The entity formation timeline created a critical path dependency. Incorporating a Private Limited Company in India, obtaining PAN, TAN, and GST registration, setting up bank accounts with FEMA-compliant foreign investment channels, and completing all statutory registrations (EPF, ESIC, PT, Shops and Establishments) was estimated to take 10-12 weeks. The company could not afford to wait this long before commencing hiring.
Fintech-specific talent requirements added recruitment complexity. The company needed engineers with experience in payment processing systems, high-throughput transaction platforms, PCI-DSS compliant environments, and real-time fraud detection algorithms. This niche skill set is in high demand among fintech GCCs, Indian digital payment companies (Razorpay, PhonePe, Paytm), and banking technology firms in Hyderabad.
Cultural integration concerned the leadership team. As a European company with a strong engineering culture emphasizing autonomy, flat hierarchies, and open communication, the company wanted to ensure the India team would operate with the same cultural values, not as a remote outsourcing centre but as a true extension of the Berlin engineering team.
Data security and compliance requirements were elevated due to the fintech domain. The India centre would process sensitive financial data subject to European regulations (PSD2, GDPR) and Indian regulations (RBI data localization guidelines, IT Act). The workspace, network infrastructure, and employee access controls needed to meet PCI-DSS and SOC 2 standards from day one.
TMS proposed a comprehensive BOT engagement designed to deliver a fully operational, culturally aligned, and compliance-ready 50-person GCC within 18 months.
During the Build phase (months 1-6), TMS executed a multi-track program to establish the GCC foundations.

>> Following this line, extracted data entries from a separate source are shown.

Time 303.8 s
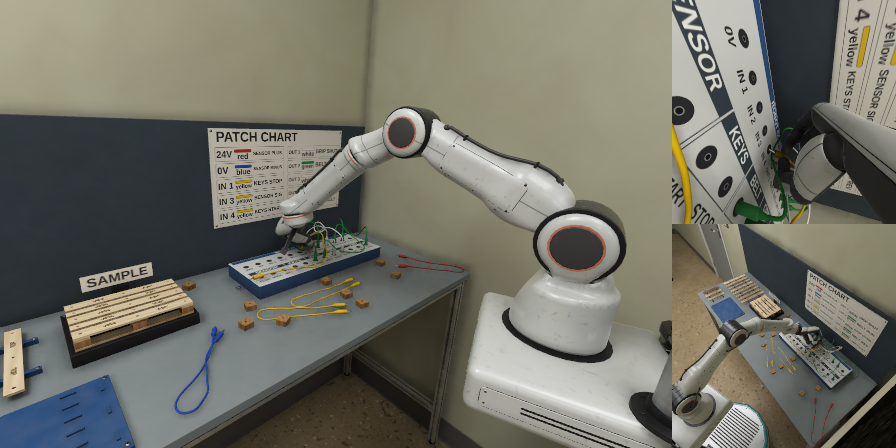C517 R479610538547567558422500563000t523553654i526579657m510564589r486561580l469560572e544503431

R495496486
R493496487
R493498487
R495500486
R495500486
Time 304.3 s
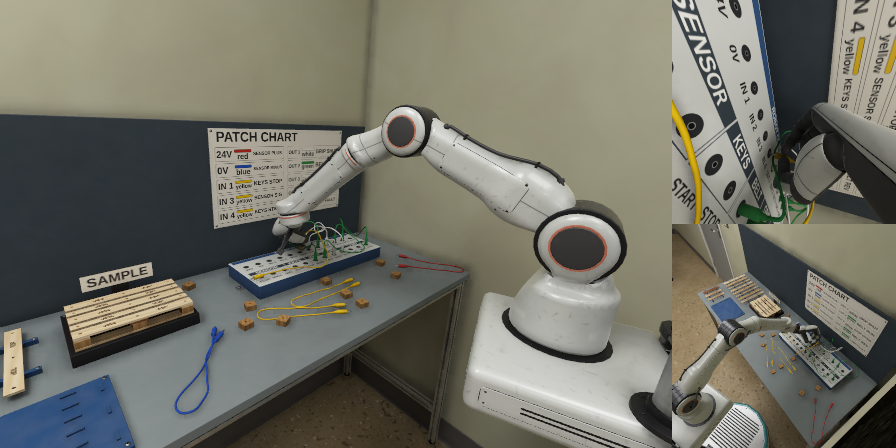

On the legal and compliance track, TMS's legal advisory partners initiated the Private Limited Company incorporation process for the client. Simultaneously, TMS began hiring on its own EOR payroll, enabling the client to start building the team immediately. TMS completed STPI registration for the entity, set up Hyderabad-specific compliance infrastructure (Telangana Professional Tax, Shops and Establishments Act registration), and established the statutory compliance framework.
On the infrastructure track, TMS secured a managed office space in HITEC City, Hyderabad, with PCI-DSS compliant network segmentation, secure VPN connectivity to the Berlin office, dedicated server room for sensitive workloads, and access control systems with biometric authentication. The workspace was designed to reflect the client's European office culture: open plan, collaborative spaces, and a casual atmosphere rather than a traditional Indian corporate office.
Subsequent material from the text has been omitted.